Every finite group $G$ has a non-trivial irreducible representation of dimension $O(\lvert G\rvert^{1/3})$.
Context: Groups with no small irreducible representations are called quasirandom in Gowers - Quasirandom groups as these groups always have good mixing properties. The standard example of a quasirandom group used everywhere is $\operatorname{PSL}(2,q)$, which has $\sim q^3/2$ elements and no irreducible representation of dimension less than $(q-1)/2$.
Is $\operatorname{PSL}(2,q)$ known to be quantitatively the best example?
 A: The answer is likely yes. Here is a partial proof:
Every finite group has a maximal proper normal subgroup, and the quotient by this gives a surjection to a finite simple group. Any nontrivial irreducible representation of that finite simple quotient gives a nontrivial irreducible representation of the original group. So it suffices to prove such a bound for finite simple groups.
Next it is natural to invoke the classification of finite simple groups.

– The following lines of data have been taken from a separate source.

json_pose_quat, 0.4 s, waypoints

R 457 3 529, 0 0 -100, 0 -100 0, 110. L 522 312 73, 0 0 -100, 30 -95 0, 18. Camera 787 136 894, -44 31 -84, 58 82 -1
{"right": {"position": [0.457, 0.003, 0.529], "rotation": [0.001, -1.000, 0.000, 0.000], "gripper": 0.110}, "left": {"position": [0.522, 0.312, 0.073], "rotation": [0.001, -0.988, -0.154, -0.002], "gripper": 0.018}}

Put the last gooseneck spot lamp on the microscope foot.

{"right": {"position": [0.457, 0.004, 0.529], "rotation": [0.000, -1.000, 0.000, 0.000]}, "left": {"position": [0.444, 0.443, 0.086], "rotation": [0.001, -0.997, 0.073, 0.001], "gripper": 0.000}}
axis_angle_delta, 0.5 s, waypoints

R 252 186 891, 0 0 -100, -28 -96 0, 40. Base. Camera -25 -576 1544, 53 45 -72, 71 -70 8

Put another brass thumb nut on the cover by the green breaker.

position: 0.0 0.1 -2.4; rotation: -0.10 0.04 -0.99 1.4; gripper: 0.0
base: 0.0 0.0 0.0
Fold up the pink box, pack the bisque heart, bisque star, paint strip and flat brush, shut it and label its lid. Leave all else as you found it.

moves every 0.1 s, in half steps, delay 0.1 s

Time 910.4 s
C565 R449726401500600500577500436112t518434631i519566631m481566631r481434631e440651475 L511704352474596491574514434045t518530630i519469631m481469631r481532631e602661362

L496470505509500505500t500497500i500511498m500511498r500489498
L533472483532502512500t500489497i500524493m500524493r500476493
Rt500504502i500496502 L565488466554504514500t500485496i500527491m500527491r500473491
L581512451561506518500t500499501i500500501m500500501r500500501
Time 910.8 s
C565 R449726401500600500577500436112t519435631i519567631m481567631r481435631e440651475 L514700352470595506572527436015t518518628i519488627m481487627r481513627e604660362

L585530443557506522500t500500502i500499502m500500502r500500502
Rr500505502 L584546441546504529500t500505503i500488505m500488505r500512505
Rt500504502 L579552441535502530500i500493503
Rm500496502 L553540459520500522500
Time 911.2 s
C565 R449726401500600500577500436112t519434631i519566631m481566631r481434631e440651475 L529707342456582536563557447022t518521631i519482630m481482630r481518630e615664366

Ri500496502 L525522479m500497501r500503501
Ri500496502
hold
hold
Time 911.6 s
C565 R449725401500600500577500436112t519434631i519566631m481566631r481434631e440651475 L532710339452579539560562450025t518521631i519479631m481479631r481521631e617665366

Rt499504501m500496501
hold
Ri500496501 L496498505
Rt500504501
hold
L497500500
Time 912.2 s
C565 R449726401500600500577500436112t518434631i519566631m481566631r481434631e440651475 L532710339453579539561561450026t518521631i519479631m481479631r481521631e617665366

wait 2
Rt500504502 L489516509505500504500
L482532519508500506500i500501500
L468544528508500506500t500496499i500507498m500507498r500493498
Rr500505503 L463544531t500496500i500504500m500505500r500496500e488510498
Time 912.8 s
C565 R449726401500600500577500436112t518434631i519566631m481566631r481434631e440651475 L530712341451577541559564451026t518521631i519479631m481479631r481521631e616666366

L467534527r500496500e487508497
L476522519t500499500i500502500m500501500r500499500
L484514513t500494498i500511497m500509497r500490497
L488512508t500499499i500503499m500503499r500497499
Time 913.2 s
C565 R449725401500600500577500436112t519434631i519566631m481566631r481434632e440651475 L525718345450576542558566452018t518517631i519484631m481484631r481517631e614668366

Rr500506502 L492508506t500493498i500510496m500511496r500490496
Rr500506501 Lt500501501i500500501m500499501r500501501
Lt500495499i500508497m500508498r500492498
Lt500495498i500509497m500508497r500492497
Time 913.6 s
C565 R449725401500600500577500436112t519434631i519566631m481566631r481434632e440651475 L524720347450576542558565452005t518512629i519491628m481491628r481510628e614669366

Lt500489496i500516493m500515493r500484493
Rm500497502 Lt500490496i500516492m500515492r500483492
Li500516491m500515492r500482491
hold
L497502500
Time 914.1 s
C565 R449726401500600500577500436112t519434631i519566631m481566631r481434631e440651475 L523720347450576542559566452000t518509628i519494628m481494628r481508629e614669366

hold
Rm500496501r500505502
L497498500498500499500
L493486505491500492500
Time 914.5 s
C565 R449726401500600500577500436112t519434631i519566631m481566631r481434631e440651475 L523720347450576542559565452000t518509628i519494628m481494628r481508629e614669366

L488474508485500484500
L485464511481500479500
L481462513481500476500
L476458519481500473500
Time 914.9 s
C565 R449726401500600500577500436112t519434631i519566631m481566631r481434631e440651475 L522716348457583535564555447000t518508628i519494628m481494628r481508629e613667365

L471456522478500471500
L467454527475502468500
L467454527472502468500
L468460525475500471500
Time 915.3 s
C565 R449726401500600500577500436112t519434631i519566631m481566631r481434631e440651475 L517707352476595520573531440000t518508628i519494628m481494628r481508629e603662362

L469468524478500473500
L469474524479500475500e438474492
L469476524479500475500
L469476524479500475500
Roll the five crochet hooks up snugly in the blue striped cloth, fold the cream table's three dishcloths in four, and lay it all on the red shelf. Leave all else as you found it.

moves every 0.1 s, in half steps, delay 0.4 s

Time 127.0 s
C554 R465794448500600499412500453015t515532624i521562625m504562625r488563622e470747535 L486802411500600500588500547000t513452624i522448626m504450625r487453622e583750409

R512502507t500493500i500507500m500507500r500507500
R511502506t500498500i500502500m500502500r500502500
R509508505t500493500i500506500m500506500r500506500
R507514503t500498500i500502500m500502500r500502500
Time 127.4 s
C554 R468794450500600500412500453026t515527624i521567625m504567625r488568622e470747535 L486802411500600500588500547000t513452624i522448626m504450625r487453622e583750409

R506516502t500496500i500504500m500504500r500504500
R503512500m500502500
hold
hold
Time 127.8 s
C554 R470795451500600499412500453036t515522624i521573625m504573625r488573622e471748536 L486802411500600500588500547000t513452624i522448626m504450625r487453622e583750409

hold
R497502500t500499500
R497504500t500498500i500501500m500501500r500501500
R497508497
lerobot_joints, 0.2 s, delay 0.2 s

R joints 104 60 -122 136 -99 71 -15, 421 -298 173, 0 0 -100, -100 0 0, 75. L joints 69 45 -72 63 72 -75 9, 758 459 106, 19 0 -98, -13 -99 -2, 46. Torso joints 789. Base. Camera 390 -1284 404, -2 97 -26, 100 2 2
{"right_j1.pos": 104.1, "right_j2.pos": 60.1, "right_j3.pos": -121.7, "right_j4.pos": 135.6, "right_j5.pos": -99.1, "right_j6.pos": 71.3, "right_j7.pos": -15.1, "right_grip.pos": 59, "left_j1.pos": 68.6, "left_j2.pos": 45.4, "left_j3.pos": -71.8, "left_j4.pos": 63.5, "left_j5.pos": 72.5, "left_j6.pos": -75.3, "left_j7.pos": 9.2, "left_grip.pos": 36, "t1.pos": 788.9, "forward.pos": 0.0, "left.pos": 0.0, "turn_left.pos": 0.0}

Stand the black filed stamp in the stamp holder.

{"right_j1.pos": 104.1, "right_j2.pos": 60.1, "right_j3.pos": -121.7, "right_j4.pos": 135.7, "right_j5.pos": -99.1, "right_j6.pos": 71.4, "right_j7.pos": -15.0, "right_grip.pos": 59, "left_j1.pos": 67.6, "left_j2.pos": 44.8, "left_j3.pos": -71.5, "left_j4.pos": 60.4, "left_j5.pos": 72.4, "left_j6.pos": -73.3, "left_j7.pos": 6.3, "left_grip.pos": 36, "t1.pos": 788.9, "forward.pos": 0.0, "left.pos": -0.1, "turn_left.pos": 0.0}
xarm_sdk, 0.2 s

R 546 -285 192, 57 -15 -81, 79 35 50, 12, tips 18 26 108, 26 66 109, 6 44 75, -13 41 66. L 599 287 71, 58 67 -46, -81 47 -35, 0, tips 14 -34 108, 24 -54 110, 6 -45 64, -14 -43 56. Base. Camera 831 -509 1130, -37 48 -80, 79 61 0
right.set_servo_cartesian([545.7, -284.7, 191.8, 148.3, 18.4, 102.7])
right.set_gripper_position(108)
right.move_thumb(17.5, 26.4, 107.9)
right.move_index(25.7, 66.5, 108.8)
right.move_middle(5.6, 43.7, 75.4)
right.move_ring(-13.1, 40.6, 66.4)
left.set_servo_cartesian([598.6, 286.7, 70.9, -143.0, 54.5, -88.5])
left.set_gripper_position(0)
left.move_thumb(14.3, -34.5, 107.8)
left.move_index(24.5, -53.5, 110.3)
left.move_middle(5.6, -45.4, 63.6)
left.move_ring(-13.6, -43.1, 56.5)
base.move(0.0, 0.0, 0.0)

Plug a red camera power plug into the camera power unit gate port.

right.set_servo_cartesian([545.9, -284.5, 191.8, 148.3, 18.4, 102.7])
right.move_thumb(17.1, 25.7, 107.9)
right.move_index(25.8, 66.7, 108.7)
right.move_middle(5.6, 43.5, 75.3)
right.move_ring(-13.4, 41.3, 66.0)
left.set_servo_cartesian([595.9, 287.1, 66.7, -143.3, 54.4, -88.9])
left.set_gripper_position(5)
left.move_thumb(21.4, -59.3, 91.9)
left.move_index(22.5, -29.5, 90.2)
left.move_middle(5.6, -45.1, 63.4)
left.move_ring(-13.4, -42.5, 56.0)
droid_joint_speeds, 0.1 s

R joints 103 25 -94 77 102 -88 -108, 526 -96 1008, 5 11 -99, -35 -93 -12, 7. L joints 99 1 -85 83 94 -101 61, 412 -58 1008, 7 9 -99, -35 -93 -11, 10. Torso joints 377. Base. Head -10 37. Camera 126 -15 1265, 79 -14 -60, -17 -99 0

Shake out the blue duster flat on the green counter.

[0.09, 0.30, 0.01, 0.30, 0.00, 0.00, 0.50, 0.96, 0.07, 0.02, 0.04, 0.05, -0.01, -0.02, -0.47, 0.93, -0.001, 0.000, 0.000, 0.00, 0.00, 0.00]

Cyclic and alternating groups are obviously fine, having irreps of much lower dimension. We can absorb the sporadics into the big $O$. So we really only have to consider finite simple groups of Lie type.
Let's consider for simplicity the finite simple groups of Lie type arising from split algebraic groups $G$ over finite fields $\mathbb F_q$. These have dimension roughly $q^{ \dim G}$ and we can construct a nontrivial permutation representation of size roughly $q^n$ where $n$ is the dimension of any flag variety of $G$. So it suffices to find such a flag variety where $\frac{n}{ \dim G} \leq \frac{1}{3}$.
For $G = SL_n$, of dimension $n^2-1$, projective space is a flag variety of dimension $n-1$, for a ratio of $\frac{1}{n+1} \leq \frac{1}{3}$.
For $G = Sp_{2n}$, of dimension $n (2n+1)$, projective space is a flag variety of dimension $2n-1$, for a ratio of $\frac{2n-1}{ n (2n+1)} \leq \frac{1}{ n+1} \leq \frac{1}{3}$ since $\frac{2n-1}{2n+1} \leq \frac{2n-2}{2n}$.
For $G= SO_n$, of dimension $n (n-1)/2$, the set of rank one maximal isotropic subspaces is a flag variety of dimension $n-2$, for a ration of $\frac{2n-4}{n (n-1)} = \frac{1}{3} - \frac{(n-3)(n-4)}{ 3 n(n-1)} \leq \frac{1}{3}$
For $G = G_2, F_4, E_6, E_7, E_8$, the dimension is $14, 52, 78, 133, 248$ and they have (lowest-dimensional) flag varieties of dimension $5, 15, 16, 33, 78 $. So each one satisfies the inequality except $G_2$.
Unless I have misread the tables from Character Degrees and their Multiplicities for some Groups of Lie Type of Rank < 9, regardless of the congruence class of $q$ mod $6$, $G_2(q)$ has an irreducible representation of degree $O(q^3)$ or $O(q^4)$ and thus does satisfy this inequality. (In fact, there are always exactly one or two irreducible representations in that range.)
So one is reduced to considering the various non-split groups...